Военное дело давно ушло от стадии «вижу-стреляю». Это было делом кочевников – метко попадать на скаку в любую цель. Сейчас можно «накидать» из тыла настолько мощными боеприпасами, что никакой пехотинец и близко сравниться не может. Основной метод боя — «артиллерийская разведка боем» – то есть система «вижу-корректирую». А автомат стал оружием самообороны.
И все хотят как можно большую зону поля боя «накрыть» своими секторами наблюдения. Прицелами, коптерами, Орланами, тепловизорами, биноклями. В текущих реалиях это дает интересный эффект – тысячи глаз через тысячи приборов наблюдают поле боя, анализируют его в меру своих навыков и по сотням радиосетей передают данные тысячам адресатов. Напоминает это даже не паутину, а скорее войлок под микроскопом – все волокна идут как «исторически сложилось», но все со всем связано, и довольно плотно. При этом где-то в этом «войлоке» существуют штабы нескольких уровней, пытающиеся все это как-то упорядочить, отфильтровать и организовать.
Я не буду приводить тут банальную математику – сколько надо коптеров на контроль _ТАКОГО_ поля боя. Дело не только в насыщении войск достаточным количеством БПЛА самых разных типов – легких или тяжелых, компактных или далеко летящих. Вертолетного, самолетного, гибридного типа… Всего этого больше и больше на фронте. Как и стремительно появившейся самоделки типа «пенек с глазами» – замаскированное наземное устройство наблюдения, установленное в удобном месте с протянутым кабелем — хит сезона военного «колхозостроения». Отлично работает в городских условиях, на возвышенностях, трубах заводских, многоэтажках с хорошим видом.
Вызов в чем – почти во всех случаях сигнал в итоге обрабатывает человек, берет рацию – и докладывает по форме куда надо. И начинается вся эта цепочка оценки – принятия решений – передачи команд. Картинка же с наблюдательного прибора, как правило, пределов монитора разведчика даже не покидает.
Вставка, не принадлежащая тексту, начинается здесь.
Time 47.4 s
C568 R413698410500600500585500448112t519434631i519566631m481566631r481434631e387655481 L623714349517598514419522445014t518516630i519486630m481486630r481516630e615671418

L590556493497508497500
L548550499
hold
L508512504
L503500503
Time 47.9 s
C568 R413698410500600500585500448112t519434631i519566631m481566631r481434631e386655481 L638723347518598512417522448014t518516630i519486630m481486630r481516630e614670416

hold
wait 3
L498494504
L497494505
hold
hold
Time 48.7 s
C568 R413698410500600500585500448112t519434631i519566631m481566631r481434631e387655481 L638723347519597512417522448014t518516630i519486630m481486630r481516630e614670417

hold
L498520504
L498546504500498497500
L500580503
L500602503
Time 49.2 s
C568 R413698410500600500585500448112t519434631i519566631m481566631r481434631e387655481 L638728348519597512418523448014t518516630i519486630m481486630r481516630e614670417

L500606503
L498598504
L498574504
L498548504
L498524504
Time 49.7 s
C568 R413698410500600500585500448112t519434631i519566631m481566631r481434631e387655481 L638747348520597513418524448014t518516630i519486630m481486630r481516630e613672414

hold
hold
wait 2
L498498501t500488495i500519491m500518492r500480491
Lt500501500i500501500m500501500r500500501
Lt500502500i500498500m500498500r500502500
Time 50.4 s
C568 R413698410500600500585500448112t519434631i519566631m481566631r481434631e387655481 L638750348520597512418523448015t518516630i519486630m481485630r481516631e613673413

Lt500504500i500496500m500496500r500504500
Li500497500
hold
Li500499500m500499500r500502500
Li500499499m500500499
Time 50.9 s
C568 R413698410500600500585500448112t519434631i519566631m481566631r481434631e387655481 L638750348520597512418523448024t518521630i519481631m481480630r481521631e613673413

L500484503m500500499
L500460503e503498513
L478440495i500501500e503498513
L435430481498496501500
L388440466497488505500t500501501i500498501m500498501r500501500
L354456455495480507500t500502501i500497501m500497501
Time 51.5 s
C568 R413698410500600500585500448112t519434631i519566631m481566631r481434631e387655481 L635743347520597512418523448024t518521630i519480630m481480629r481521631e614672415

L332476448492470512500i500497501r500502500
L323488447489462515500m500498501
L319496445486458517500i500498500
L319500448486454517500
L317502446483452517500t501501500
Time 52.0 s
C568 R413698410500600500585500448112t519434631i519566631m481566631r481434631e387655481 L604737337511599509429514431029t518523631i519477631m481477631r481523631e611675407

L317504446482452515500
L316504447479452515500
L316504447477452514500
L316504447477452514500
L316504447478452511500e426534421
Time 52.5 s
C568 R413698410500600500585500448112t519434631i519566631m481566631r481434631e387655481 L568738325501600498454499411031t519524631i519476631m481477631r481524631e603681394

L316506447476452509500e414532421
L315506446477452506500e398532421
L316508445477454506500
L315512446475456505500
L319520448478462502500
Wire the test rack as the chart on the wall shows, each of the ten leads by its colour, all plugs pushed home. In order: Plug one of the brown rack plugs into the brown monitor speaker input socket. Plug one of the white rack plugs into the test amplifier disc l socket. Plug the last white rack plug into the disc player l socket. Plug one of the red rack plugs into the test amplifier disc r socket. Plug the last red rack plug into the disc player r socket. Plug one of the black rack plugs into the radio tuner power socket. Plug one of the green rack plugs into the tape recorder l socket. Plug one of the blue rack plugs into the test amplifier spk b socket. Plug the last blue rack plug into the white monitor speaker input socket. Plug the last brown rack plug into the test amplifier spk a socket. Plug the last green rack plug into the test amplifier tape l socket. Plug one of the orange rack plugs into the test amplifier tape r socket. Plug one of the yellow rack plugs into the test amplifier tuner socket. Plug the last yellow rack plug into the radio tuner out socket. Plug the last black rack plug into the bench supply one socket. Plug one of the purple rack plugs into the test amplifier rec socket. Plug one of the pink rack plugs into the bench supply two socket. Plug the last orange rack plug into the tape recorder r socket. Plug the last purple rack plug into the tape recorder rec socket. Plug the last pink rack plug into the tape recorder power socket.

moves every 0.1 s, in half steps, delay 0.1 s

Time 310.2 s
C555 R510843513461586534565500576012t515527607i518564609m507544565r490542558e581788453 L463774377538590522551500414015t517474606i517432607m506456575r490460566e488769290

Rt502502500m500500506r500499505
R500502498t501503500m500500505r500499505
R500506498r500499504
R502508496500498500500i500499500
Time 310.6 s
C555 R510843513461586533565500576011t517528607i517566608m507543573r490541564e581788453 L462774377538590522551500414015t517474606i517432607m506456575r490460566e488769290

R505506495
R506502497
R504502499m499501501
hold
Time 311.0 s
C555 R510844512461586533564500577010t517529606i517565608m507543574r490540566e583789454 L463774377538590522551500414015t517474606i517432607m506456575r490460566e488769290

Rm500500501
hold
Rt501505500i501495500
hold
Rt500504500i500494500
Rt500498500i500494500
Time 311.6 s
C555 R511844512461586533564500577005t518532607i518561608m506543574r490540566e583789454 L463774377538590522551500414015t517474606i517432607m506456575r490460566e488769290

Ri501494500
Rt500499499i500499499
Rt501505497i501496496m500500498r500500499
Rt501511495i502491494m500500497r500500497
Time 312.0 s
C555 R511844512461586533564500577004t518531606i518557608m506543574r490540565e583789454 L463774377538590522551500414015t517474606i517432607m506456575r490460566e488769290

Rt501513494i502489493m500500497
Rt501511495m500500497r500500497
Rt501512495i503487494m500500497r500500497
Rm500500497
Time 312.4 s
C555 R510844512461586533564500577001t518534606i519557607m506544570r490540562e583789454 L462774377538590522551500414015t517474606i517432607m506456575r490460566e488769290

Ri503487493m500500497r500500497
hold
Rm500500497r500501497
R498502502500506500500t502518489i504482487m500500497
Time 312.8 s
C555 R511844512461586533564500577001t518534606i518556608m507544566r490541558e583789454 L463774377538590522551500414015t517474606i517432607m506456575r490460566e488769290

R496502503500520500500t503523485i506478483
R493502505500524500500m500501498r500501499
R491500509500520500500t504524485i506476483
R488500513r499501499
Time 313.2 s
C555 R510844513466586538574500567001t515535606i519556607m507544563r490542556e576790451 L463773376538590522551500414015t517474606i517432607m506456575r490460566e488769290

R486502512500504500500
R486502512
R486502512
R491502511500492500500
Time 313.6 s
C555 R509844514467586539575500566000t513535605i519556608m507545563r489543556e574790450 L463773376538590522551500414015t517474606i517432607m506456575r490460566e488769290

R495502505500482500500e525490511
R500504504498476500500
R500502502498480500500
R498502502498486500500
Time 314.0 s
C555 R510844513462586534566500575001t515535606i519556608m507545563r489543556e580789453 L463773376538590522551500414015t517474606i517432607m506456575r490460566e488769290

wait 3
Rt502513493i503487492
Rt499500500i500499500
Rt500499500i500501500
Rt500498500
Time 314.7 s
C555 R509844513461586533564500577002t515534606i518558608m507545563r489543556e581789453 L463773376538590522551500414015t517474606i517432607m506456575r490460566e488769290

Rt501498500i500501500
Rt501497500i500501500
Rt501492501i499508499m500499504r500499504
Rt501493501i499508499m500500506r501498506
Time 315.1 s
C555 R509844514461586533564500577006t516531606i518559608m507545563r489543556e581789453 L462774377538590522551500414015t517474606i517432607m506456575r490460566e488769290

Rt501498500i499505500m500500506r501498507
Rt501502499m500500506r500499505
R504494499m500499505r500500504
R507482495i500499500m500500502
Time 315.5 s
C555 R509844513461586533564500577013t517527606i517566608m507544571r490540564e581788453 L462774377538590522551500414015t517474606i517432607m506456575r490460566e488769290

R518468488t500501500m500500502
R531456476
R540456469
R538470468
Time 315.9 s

Я специально опрашивал всех, до кого мог дотянуться с фронта – включая тех, кому уехал мой старый коптер. В основном, ДНР – они охотно общаются. «Отправляете ли куда-то файлы? Анализируете ли их? Храните, архивируете?»
Для меня, как для человека, работающего в гражданской профессии – кино, обработка отснятых данных – и «провернувшего» в жизни за пять тысяч терабайт – удивительно и печально на все это слышать ответ «НЕТ, нам не до того»
Мне очевидно, что система наблюдения поля боя будущего будет собирать копии всех видеопотоков, а потом – после посадки – и файлов высокого разрешения, ведь радиоканал драматически режет качество картинки. И вести обработку этих данных СРАЗУ СО ВСЕХ источников одновременно, в оптике, в радио, в ИК и УФ – вычисляя изменения, обнаруживая движение, проводя т.н. копмлексирование – взаимное наложение самых разных источников сигнала друг на друга с целью выявить соответствия.
Это никак не мешает «войлоку» армейской системы связи и принятия решений работать. Это именно анализ КОПИЙ данных в глубоком тылу, на мощнейших машинах, десятками разных алгоритмов. Анализ, ведущийся как единая система на весь театр военных действий. Предоставляющий командованию еще одну возможность понять ход мыслей противника – вот вчера на этом поле ничего не было, а сегодня – следы гусениц, вот вам два кадра встык, принимайте решение. Вот на таком-то кадре детальный анализ заметил движение – кусок отправлен на повышение четкости – подозрение на замаскированную позицию наблюдателя. Ведь это все технически уже есть – у систем безопасности аэропортов на тысячи камер, например, хотя там и ищутся чуть другие вещи. И специалистов по нейросетям в стране порядочно…
Такой подход немыслим без целой системы тыловых ретрансляторов – надо собирать и передавать в прямом эфире неслыханные доселе потоки – сотни гигабит. Надо их отдавать «в тыл», в крупные города, на суперкомпьютеры, обученные нейросети и грамотных операторов.
Но это даст принципиально новое КАЧЕСТВО наблюдения поля боя. И, опять-таки, это вопрос инженерный, а не научный. Все компоненты для такого подхода у нас есть.